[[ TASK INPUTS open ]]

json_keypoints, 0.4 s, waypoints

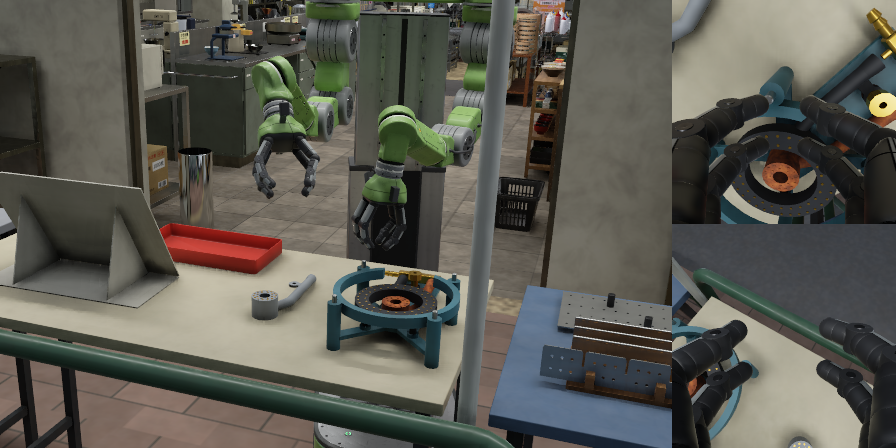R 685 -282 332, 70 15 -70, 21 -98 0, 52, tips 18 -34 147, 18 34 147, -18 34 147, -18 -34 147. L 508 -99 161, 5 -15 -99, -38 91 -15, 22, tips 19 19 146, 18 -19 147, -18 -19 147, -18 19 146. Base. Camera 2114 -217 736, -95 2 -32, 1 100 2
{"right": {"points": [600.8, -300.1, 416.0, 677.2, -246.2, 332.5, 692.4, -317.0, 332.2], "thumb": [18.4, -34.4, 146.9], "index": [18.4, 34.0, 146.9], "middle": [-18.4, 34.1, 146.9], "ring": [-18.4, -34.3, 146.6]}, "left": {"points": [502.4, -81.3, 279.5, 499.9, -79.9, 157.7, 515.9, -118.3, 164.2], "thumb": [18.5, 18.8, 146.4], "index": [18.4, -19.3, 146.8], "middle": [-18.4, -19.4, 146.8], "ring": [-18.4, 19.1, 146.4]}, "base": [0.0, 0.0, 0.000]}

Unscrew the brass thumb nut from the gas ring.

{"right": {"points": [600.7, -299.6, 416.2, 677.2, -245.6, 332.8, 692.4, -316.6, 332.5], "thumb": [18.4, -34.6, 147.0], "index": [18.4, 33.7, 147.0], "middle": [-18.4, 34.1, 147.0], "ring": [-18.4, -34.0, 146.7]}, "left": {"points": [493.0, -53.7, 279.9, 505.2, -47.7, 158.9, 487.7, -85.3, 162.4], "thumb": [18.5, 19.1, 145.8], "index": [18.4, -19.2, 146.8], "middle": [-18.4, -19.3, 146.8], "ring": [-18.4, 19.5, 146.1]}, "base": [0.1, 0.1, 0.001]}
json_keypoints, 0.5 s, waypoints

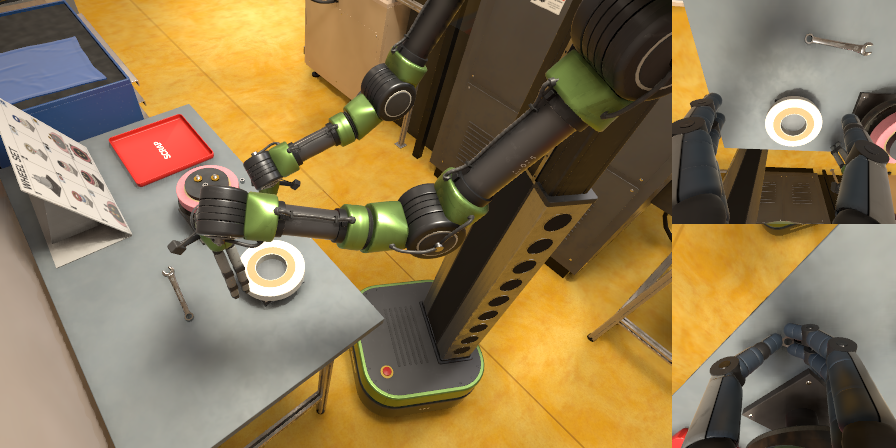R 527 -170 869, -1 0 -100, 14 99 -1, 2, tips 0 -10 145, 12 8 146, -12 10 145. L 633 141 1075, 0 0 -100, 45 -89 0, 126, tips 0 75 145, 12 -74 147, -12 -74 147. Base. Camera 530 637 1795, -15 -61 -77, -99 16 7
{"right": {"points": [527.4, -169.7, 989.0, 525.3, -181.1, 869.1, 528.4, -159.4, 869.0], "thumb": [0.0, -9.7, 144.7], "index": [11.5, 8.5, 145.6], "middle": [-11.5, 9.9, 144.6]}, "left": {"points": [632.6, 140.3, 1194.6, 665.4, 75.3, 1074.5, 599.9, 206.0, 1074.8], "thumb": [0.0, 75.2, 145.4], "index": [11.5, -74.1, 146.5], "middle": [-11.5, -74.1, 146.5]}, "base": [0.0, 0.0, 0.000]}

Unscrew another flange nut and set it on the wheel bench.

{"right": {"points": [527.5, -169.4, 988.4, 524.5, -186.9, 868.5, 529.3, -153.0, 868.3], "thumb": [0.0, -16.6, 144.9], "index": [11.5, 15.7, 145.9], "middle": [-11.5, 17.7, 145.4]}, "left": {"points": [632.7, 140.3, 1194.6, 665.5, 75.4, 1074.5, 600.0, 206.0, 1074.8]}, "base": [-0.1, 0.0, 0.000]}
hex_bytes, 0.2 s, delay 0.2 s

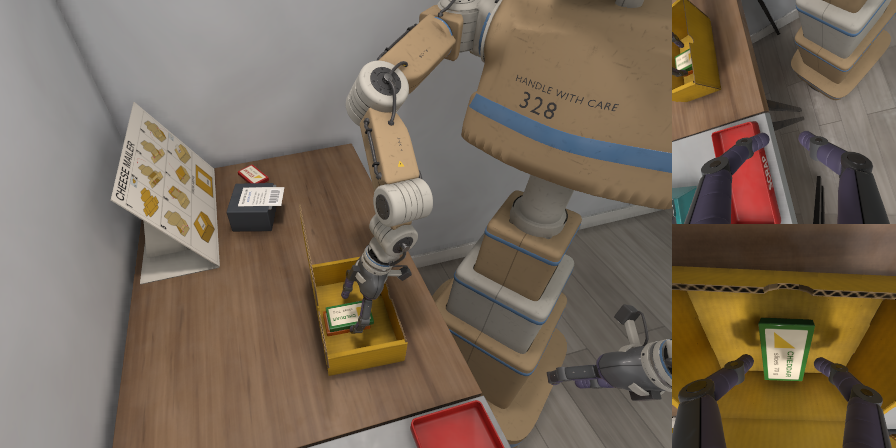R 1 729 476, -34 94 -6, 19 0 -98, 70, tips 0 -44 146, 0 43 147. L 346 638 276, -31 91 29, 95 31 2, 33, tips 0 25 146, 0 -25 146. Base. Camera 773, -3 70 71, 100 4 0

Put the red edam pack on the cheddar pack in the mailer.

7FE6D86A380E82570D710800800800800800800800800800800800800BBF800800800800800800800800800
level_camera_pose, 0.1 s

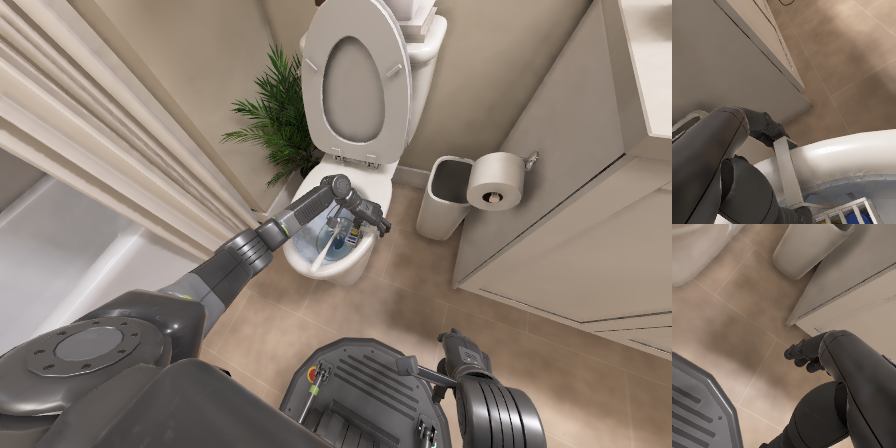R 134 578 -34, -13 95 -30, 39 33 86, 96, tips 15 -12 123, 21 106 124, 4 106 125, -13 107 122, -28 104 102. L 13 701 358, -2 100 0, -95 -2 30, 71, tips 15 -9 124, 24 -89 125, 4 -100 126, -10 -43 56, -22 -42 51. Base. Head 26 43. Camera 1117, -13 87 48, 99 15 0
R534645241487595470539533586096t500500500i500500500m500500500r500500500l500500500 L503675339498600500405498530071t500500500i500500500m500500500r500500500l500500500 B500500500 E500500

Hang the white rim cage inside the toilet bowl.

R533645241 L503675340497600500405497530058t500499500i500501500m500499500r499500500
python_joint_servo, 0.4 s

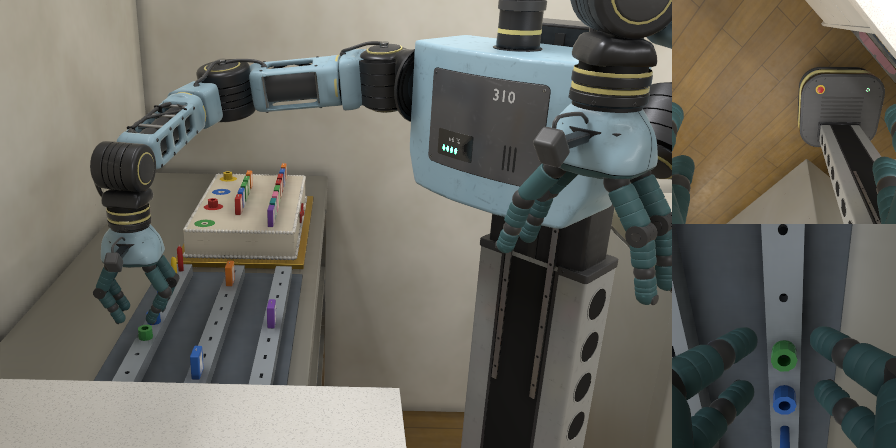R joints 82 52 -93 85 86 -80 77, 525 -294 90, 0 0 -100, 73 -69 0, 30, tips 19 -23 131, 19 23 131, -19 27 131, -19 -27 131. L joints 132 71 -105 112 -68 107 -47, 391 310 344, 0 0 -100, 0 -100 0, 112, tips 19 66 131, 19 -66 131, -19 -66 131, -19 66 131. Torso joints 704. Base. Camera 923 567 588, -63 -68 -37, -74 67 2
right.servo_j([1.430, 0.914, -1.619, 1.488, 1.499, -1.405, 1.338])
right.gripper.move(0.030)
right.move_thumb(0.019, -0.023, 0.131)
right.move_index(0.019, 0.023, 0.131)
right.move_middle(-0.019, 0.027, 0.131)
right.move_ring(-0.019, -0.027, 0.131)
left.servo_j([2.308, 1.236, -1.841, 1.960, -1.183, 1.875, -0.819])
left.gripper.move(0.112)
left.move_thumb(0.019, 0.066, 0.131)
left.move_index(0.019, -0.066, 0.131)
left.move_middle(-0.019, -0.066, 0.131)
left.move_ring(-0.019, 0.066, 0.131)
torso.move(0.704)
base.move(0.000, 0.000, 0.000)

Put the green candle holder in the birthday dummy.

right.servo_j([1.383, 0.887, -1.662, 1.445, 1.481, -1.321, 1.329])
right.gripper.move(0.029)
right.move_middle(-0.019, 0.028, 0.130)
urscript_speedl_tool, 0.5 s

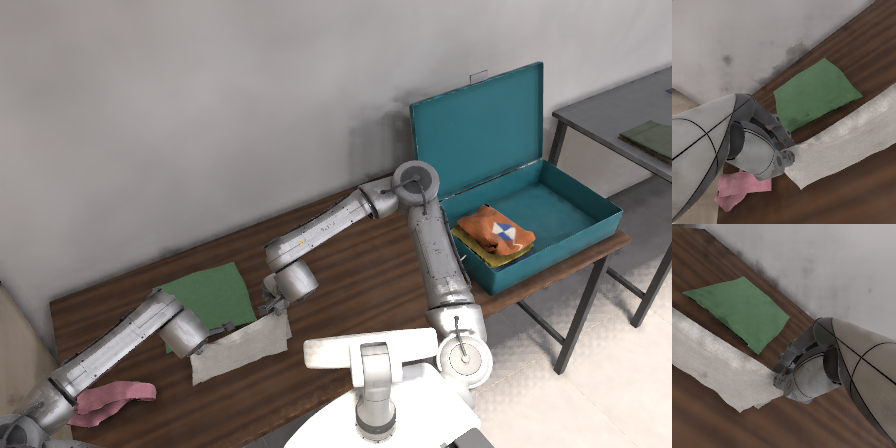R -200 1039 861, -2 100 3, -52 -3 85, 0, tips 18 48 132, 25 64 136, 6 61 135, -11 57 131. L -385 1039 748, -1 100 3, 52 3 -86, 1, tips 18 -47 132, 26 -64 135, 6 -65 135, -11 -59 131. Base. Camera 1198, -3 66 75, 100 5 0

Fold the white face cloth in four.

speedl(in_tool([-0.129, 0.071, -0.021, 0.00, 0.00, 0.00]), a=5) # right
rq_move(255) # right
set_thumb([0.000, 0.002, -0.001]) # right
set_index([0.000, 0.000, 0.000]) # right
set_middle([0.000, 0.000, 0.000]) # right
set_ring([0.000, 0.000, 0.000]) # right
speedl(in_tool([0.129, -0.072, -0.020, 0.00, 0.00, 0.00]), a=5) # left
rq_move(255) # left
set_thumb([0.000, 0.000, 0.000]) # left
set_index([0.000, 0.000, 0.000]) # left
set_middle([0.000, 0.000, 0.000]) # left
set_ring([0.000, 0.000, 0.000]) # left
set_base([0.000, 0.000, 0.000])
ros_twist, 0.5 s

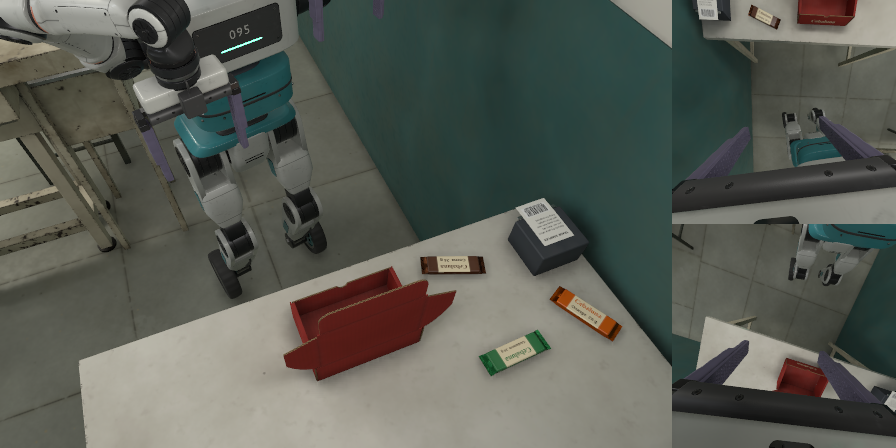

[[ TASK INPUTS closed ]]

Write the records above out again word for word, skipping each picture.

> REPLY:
json_keypoints, 0.4 s, waypoints

R 685 -282 332, 70 15 -70, 21 -98 0, 52, tips 18 -34 147, 18 34 147, -18 34 147, -18 -34 147. L 508 -99 161, 5 -15 -99, -38 91 -15, 22, tips 19 19 146, 18 -19 147, -18 -19 147, -18 19 146. Base. Camera 2114 -217 736, -95 2 -32, 1 100 2
{"right": {"points": [600.8, -300.1, 416.0, 677.2, -246.2, 332.5, 692.4, -317.0, 332.2], "thumb": [18.4, -34.4, 146.9], "index": [18.4, 34.0, 146.9], "middle": [-18.4, 34.1, 146.9], "ring": [-18.4, -34.3, 146.6]}, "left": {"points": [502.4, -81.3, 279.5, 499.9, -79.9, 157.7, 515.9, -118.3, 164.2], "thumb": [18.5, 18.8, 146.4], "index": [18.4, -19.3, 146.8], "middle": [-18.4, -19.4, 146.8], "ring": [-18.4, 19.1, 146.4]}, "base": [0.0, 0.0, 0.000]}

Unscrew the brass thumb nut from the gas ring.

{"right": {"points": [600.7, -299.6, 416.2, 677.2, -245.6, 332.8, 692.4, -316.6, 332.5], "thumb": [18.4, -34.6, 147.0], "index": [18.4, 33.7, 147.0], "middle": [-18.4, 34.1, 147.0], "ring": [-18.4, -34.0, 146.7]}, "left": {"points": [493.0, -53.7, 279.9, 505.2, -47.7, 158.9, 487.7, -85.3, 162.4], "thumb": [18.5, 19.1, 145.8], "index": [18.4, -19.2, 146.8], "middle": [-18.4, -19.3, 146.8], "ring": [-18.4, 19.5, 146.1]}, "base": [0.1, 0.1, 0.001]}
json_keypoints, 0.5 s, waypoints

R 527 -170 869, -1 0 -100, 14 99 -1, 2, tips 0 -10 145, 12 8 146, -12 10 145. L 633 141 1075, 0 0 -100, 45 -89 0, 126, tips 0 75 145, 12 -74 147, -12 -74 147. Base. Camera 530 637 1795, -15 -61 -77, -99 16 7
{"right": {"points": [527.4, -169.7, 989.0, 525.3, -181.1, 869.1, 528.4, -159.4, 869.0], "thumb": [0.0, -9.7, 144.7], "index": [11.5, 8.5, 145.6], "middle": [-11.5, 9.9, 144.6]}, "left": {"points": [632.6, 140.3, 1194.6, 665.4, 75.3, 1074.5, 599.9, 206.0, 1074.8], "thumb": [0.0, 75.2, 145.4], "index": [11.5, -74.1, 146.5], "middle": [-11.5, -74.1, 146.5]}, "base": [0.0, 0.0, 0.000]}

Unscrew another flange nut and set it on the wheel bench.

{"right": {"points": [527.5, -169.4, 988.4, 524.5, -186.9, 868.5, 529.3, -153.0, 868.3], "thumb": [0.0, -16.6, 144.9], "index": [11.5, 15.7, 145.9], "middle": [-11.5, 17.7, 145.4]}, "left": {"points": [632.7, 140.3, 1194.6, 665.5, 75.4, 1074.5, 600.0, 206.0, 1074.8]}, "base": [-0.1, 0.0, 0.000]}
hex_bytes, 0.2 s, delay 0.2 s

R 1 729 476, -34 94 -6, 19 0 -98, 70, tips 0 -44 146, 0 43 147. L 346 638 276, -31 91 29, 95 31 2, 33, tips 0 25 146, 0 -25 146. Base. Camera 773, -3 70 71, 100 4 0

Put the red edam pack on the cheddar pack in the mailer.

7FE6D86A380E82570D710800800800800800800800800800800800800BBF800800800800800800800800800
level_camera_pose, 0.1 s

R 134 578 -34, -13 95 -30, 39 33 86, 96, tips 15 -12 123, 21 106 124, 4 106 125, -13 107 122, -28 104 102. L 13 701 358, -2 100 0, -95 -2 30, 71, tips 15 -9 124, 24 -89 125, 4 -100 126, -10 -43 56, -22 -42 51. Base. Head 26 43. Camera 1117, -13 87 48, 99 15 0
R534645241487595470539533586096t500500500i500500500m500500500r500500500l500500500 L503675339498600500405498530071t500500500i500500500m500500500r500500500l500500500 B500500500 E500500

Hang the white rim cage inside the toilet bowl.

R533645241 L503675340497600500405497530058t500499500i500501500m500499500r499500500
python_joint_servo, 0.4 s

R joints 82 52 -93 85 86 -80 77, 525 -294 90, 0 0 -100, 73 -69 0, 30, tips 19 -23 131, 19 23 131, -19 27 131, -19 -27 131. L joints 132 71 -105 112 -68 107 -47, 391 310 344, 0 0 -100, 0 -100 0, 112, tips 19 66 131, 19 -66 131, -19 -66 131, -19 66 131. Torso joints 704. Base. Camera 923 567 588, -63 -68 -37, -74 67 2
right.servo_j([1.430, 0.914, -1.619, 1.488, 1.499, -1.405, 1.338])
right.gripper.move(0.030)
right.move_thumb(0.019, -0.023, 0.131)
right.move_index(0.019, 0.023, 0.131)
right.move_middle(-0.019, 0.027, 0.131)
right.move_ring(-0.019, -0.027, 0.131)
left.servo_j([2.308, 1.236, -1.841, 1.960, -1.183, 1.875, -0.819])
left.gripper.move(0.112)
left.move_thumb(0.019, 0.066, 0.131)
left.move_index(0.019, -0.066, 0.131)
left.move_middle(-0.019, -0.066, 0.131)
left.move_ring(-0.019, 0.066, 0.131)
torso.move(0.704)
base.move(0.000, 0.000, 0.000)

Put the green candle holder in the birthday dummy.

right.servo_j([1.383, 0.887, -1.662, 1.445, 1.481, -1.321, 1.329])
right.gripper.move(0.029)
right.move_middle(-0.019, 0.028, 0.130)
urscript_speedl_tool, 0.5 s

R -200 1039 861, -2 100 3, -52 -3 85, 0, tips 18 48 132, 25 64 136, 6 61 135, -11 57 131. L -385 1039 748, -1 100 3, 52 3 -86, 1, tips 18 -47 132, 26 -64 135, 6 -65 135, -11 -59 131. Base. Camera 1198, -3 66 75, 100 5 0

Fold the white face cloth in four.

speedl(in_tool([-0.129, 0.071, -0.021, 0.00, 0.00, 0.00]), a=5) # right
rq_move(255) # right
set_thumb([0.000, 0.002, -0.001]) # right
set_index([0.000, 0.000, 0.000]) # right
set_middle([0.000, 0.000, 0.000]) # right
set_ring([0.000, 0.000, 0.000]) # right
speedl(in_tool([0.129, -0.072, -0.020, 0.00, 0.00, 0.00]), a=5) # left
rq_move(255) # left
set_thumb([0.000, 0.000, 0.000]) # left
set_index([0.000, 0.000, 0.000]) # left
set_middle([0.000, 0.000, 0.000]) # left
set_ring([0.000, 0.000, 0.000]) # left
set_base([0.000, 0.000, 0.000])
ros_twist, 0.5 s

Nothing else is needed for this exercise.